The exact working mechanism of IVIG in OMS patients is unclear. However, research shows that IVIG dampens the immune response and reduces neuroinflammation in the following ways: 

• It Blocks Harmful Autoantibodies

IVIG contains healthy antibodies that bind to and neutralize the harmful autoantibodies that attack the nervous system in OMS.

• It Modulates Immune Cell Activity

IVIG affects immune cells, primarily B cells (which make autoantibodies) and T cells. It reduces their overactivity, leading to a decrease in the production of autoantibodies and cytokines. This helps restore the immune system to balance.

• It Regulates Cytokines and Reduces Neuroinflammation

In OMS, the central nervous system shows evidence of immune activation, including elevated levels of inflammatory cytokines — molecules produced by activated B-cells, T-cells, and other immune cells. IVIG helps reduce neuroinflammation by decreasing the production of these pro-inflammatory cytokines. 

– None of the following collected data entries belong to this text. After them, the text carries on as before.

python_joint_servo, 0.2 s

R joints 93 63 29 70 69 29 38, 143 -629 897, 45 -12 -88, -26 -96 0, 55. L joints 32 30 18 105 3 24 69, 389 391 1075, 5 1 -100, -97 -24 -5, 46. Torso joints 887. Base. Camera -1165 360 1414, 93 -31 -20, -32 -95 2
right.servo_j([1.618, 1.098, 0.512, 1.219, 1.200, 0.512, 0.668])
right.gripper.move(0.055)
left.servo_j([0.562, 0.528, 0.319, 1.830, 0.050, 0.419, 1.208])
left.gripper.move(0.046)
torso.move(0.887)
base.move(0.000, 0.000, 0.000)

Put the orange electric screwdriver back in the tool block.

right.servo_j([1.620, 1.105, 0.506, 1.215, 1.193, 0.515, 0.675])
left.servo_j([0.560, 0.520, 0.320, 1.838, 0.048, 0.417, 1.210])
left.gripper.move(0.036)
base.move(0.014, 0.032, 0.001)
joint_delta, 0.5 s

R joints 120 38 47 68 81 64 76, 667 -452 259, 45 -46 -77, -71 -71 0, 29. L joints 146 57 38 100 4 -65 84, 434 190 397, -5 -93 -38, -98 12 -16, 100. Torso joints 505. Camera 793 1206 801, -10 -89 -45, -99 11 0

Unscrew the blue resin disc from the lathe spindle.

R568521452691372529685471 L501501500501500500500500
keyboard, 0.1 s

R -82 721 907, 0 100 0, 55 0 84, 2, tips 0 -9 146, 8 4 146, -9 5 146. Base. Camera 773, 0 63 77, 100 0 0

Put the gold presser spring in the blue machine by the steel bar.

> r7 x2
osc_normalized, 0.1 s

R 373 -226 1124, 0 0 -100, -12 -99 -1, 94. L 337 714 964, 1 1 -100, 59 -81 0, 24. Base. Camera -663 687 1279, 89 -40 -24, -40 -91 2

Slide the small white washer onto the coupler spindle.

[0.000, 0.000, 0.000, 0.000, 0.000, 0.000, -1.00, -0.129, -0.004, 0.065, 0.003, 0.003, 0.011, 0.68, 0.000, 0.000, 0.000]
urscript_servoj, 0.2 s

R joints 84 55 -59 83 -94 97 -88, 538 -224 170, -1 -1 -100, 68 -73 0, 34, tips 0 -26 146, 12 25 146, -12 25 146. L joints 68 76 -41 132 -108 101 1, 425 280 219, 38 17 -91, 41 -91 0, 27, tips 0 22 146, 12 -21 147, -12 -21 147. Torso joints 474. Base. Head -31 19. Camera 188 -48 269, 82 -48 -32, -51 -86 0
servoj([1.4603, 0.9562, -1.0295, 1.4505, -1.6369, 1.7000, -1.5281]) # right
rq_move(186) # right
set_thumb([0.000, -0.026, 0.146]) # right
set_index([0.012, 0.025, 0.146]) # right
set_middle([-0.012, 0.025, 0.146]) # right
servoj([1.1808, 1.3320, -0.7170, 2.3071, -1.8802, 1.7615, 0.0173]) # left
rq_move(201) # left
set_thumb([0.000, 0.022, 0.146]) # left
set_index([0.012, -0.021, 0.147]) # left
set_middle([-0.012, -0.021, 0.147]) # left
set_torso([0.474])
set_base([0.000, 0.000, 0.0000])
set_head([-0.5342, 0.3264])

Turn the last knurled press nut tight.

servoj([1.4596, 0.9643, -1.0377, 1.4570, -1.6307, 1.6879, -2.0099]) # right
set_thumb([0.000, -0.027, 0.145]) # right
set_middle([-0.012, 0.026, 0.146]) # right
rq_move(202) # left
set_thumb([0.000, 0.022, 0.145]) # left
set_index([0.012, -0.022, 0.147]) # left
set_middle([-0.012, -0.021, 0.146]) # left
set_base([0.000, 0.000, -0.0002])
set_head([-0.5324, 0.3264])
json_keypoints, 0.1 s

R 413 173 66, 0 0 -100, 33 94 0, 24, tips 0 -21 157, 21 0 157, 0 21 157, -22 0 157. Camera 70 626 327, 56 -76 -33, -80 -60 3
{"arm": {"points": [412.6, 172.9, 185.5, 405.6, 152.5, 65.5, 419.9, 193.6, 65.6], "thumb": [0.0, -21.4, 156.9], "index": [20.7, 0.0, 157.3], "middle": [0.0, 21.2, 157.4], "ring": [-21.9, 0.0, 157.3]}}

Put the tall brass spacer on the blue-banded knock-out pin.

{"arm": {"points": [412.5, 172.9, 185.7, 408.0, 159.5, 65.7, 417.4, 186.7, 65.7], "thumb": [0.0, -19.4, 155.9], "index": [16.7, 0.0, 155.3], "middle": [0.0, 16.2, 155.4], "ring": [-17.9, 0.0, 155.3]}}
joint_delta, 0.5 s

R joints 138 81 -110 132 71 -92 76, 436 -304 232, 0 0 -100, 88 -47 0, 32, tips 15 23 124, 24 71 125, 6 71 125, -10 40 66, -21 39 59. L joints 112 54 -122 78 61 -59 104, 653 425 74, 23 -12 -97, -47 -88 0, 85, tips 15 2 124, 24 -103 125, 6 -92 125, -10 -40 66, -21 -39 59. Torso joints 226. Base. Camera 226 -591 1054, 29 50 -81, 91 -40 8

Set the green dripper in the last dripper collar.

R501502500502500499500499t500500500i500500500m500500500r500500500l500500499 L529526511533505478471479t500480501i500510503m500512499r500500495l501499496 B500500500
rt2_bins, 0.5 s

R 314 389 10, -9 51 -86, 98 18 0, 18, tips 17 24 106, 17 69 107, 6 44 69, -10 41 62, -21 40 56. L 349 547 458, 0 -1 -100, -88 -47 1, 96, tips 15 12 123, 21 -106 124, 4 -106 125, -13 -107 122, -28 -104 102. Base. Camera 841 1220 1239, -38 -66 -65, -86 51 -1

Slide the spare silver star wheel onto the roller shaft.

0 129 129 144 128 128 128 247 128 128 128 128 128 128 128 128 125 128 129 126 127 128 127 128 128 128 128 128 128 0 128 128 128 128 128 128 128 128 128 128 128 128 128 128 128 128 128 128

By reducing inflammation and stopping the immune attack on the brain, children and adults with OMS experience:

• Improved eye movement 
• Decreased muscle jerks
• Return of balance and coordination
• Recovery of speech and cognitive skills
• Reduced risk of relapse, especially when IVIG is started early

Are There Any Side Effects of IVIG?

Yes, IVIG can cause some side effects, though many are mild and temporary. Patients may experience some side effects like nausea, headache, chills, or fever during or after the IVIG infusion. However, with proper monitoring and infusion protocols, these side effects are manageable. 

In rare cases, aseptic meningitis, thrombosis, kidney problems (especially in those with pre-existing kidney disease), or allergic or anaphylactic reactions may also occur, requiring careful monitoring during the IVIG process. 

When and How Long Is IVIG Therapy Given to OMS Patients?

IVIG treatment usually begins soon after diagnosis to help calm the immune system and ease symptoms like rapid eye movements and muscle jerks. It is often used alongside steroids or other medications.

Children and adults with OMS may receive an initial dose of 1 – 2 g/kg given over two to five divided doses, followed by a maintenance dose of 0.4 – 1 g/kg administered every 4 to 6 weeks to keep symptoms under control. 

Treatment can last from several months to a couple of years, depending on the patient’s response and whether any relapses occur.

Talk to your healthcare provider if you’re considering IVIG for Opsoclonus-Myoclonus Syndrome as part of your OMS treatment plan. They can help you understand what to expect based on the severity of your symptoms and your overall health condition.